Ma petite bibliothèque de maman maternante

prixlivremamanComme promis, voici un petit aperçu du contenu de ma bibliothèque de maman et de grande dévoreuse de livres. Mais, pour bien remettre les choses dans leur contexte, je vous livre tout d’abord un peu de ma petite expérience.

Avant la naissance de mini-nous, romans, essais, livres sur les pédagogies alternatives, et d’autres encore avaient déjà leur place sur mes rayonnages. Lorsque j’ai commencé à annoncer ma grossesse, on m’a conseillé de ne pas trop chercher d’infos dans les livres sous prétexte que « chaque enfant est différent », qu' »il ne faut pas les faire rentrer dans un moule », qu' »il n’y a pas de recettes toutes faites » etc… En conséquence, les séances de préparation à l’accouchement ne parlant pas non plus de ce qui allait se passer après la naissance, je me suis retrouvée assez vite démunie à mon retour de la maternité avec Solène. Surtout, je me suis retrouvée extrêmement isolée car mon mari ne pouvait pas prendre son congé paternité tout de suite, ma famille était loin et, parmi mes amies proches, aucune n’avait alors des enfants.
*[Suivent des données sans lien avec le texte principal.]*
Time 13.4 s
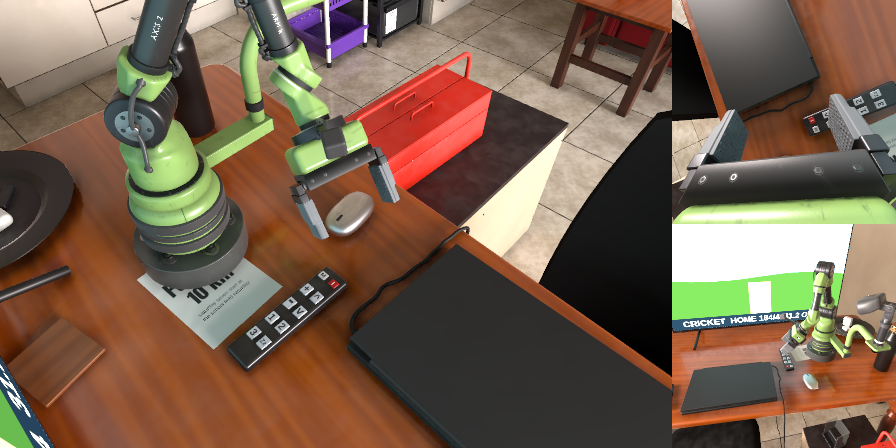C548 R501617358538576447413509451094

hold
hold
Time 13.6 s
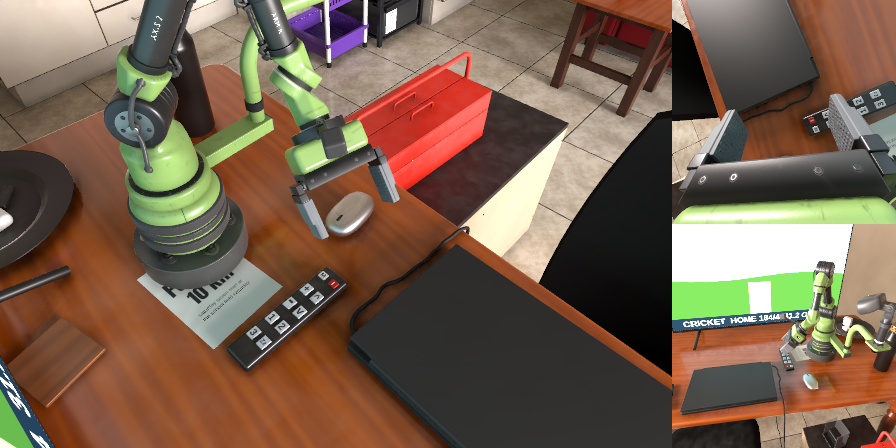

Au bout de quinze jours, sur les conseils de la puéricultrice de la PMI, j’ai fini par arrêté l’allaitement et par me lancer dans une vraie enquête livresque afin de mieux comprendre les réactions de notre fille. Dans un premier temps, j’ai lâché le Laurence Pernoud certes bien utile pour acquérir des grands repères mais pas du tout fonctionnel à mon goût pour me tourner vers des « anti-manuels de puériculture ». Parmi eux, je retiens Bébé, dis-moi qui tu es de Philippe Grandsenne, auteur également du très bon Comprendre les pleurs de son bébé qui m’a permis de relativiser les longues séances de pleurs des premiers mois. Le petit livre de poche Comment ne pas être une mère parfaite de Libby Purves, dans un autre genre, m’a aussi beaucoup fait rire ce dont j’avais bien besoin à l’époque. Enfin, les livres de Marie Thirion et de Marie-Josèphe Challamel, toutes deux pédiatres et spécialistes respectivement de l’allaitement et du sommeil des nourrissons m’ont permis de relativiser l’échec de mon allaitement (plusieurs remarques bien senties m’ont longtemps fait douter du bien fondé de ma décision à l’époque…) et à mettre en place des routines permettant de faciliter l’endormissement de Solène.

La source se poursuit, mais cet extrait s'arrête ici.